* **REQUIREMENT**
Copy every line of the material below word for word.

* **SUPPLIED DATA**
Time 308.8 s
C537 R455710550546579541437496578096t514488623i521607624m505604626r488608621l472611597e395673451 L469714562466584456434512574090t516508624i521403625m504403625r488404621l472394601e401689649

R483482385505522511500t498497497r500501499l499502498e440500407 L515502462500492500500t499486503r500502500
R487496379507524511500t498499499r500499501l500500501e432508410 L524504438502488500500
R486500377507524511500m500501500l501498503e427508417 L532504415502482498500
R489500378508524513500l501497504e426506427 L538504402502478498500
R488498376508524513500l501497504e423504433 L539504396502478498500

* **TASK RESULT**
Time 308.8 s
C537 R455710550546579541437496578096t514488623i521607624m505604626r488608621l472611597e395673451 L469714562466584456434512574090t516508624i521403625m504403625r488404621l472394601e401689649

R483482385505522511500t498497497r500501499l499502498e440500407 L515502462500492500500t499486503r500502500
R487496379507524511500t498499499r500499501l500500501e432508410 L524504438502488500500
R486500377507524511500m500501500l501498503e427508417 L532504415502482498500
R489500378508524513500l501497504e426506427 L538504402502478498500
R488498376508524513500l501497504e423504433 L539504396502478498500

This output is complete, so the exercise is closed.